Thursday, March 5, 2026

A coffee shop in the rain

The weather forecast called for rain, but it still took me by surprise. Outside my coffee shop window, tiny rivers run down the sides of the street. A woman with a blue umbrella trudges through the parking lot across the street. A passing mail truck kicks up a mist, its wheels whooshing wetly.

Rain comes, a necessary gift to the land, cleansing and refreshing and offering excuses to curl up on the couch with a book and a cat.

Necessary, yes. But sometimes it’s sad. Like today. 

Today the rain is sad because I am sad. 

I don’t know why I’m sad. Nothing’s wrong. I’m just empty inside, or too full, I’m not sure. I just know I’m not OK.

I don’t feel like I have permission to not be OK. My life is so easy. So full of privileges. I’m loved. I’m supported. I’m healthy. I have the time and the means to sit in a coffee shop with a Hotty Scotty latte and watch the rain and type about my feelings. 

People I love are fighting really, really big life battles. They deserve to be sad, and scared, and angry. It feels wrong for me to claim those feelings when my load is so much easier to carry.

I have no reason to be sad. I don’t deserve to be sad.

But I am.

The rain will let up, and I’ll be fine tomorrow, or even later today. For now, though, I’ve got a knot in my heart, and I’m struggling.

I’ve been avoiding writing blog posts lately to put more of my writing energies into the book I want to write. I needed to write this post today because I needed somewhere to put my sadness. But I also wanted to write it because I suspect a lot of people walk around in the rain, feeling feelings they think it’s not OK to have. 

And maybe it’ll help someone else to know that I’m sad, too.

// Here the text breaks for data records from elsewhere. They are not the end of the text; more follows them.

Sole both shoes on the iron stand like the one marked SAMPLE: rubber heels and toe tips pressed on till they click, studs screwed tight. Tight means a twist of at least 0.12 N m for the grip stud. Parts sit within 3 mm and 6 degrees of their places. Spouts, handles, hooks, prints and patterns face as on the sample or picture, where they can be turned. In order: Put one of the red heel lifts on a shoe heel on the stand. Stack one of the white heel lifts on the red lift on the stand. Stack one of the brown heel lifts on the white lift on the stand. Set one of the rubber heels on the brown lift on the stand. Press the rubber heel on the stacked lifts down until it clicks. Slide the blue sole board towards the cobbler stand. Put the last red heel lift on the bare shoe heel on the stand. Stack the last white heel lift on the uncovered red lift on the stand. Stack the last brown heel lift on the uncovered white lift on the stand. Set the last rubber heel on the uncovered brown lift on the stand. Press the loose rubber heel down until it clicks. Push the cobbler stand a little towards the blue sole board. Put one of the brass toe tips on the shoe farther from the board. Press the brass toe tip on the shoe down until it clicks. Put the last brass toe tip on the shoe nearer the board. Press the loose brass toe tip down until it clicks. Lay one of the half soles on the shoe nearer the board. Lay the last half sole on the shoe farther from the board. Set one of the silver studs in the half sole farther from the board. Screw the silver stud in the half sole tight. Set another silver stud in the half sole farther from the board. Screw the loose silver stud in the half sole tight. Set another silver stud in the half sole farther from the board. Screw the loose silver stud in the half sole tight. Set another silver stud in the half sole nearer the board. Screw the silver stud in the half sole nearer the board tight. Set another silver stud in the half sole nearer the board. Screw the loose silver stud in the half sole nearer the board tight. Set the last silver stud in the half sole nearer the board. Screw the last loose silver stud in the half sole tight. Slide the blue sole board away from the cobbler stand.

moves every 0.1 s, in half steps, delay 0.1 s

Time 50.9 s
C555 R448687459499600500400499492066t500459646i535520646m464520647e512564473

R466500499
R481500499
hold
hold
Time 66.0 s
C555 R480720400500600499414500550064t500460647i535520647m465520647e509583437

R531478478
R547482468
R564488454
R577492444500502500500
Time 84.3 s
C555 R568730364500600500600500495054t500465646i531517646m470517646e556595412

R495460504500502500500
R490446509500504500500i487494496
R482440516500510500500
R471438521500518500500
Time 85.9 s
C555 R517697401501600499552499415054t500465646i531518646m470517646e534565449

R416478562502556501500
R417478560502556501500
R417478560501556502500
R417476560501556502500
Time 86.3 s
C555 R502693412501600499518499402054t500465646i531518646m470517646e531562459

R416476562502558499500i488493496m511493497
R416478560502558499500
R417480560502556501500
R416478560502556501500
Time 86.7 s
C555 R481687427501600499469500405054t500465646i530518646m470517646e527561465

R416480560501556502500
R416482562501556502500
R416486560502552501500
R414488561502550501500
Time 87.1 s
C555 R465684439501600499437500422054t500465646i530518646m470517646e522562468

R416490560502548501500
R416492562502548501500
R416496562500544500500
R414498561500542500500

A few months ago, on a day when my cancer treatments hung especially heavy on my shoulders, I ordered a hot drink at a coffee shop that employs and raises money for women facing huge life obstacles. The woman at the counter saw sadness on my face as she took my order. She asked if she could pray for me. I nodded. She called together the other workers, and we stood in a close circle and she asked God to carry and comfort me, whatever my needs may be.

When I needed a place of peace today, a place where it was OK to feel sad even though it’s not OK to feel sad, I knew where to come.

Today’s barista is new, you can tell. She wasn’t sure what buttons to push and took my order with a nervous giggle. I wonder what her story is. What hurt she’s gone through. Whether she was sad when she came to work this morning.

What I do know is that, whatever her past, she’s helping to create a safe space for me, in this place where people understand that sometimes people are sad, and that sometimes the rain comes, and you have to just let it come.

I started therapy recently. You’re not supposed to tell people that, I hear my inner voice say. But I want to be healthier emotionally ― even though I’m super scared about the hard work it might take to get there ― and there’s no shame in that. I hope it helps me be stronger, strong enough to help other people be stronger, too.

Everyone gets sad, and the rain lets up, and they get happy again. If you’re sad today, you’re not alone.

And if you’re not sad today, know that someone around you might need you to be a coffee shop in the rain.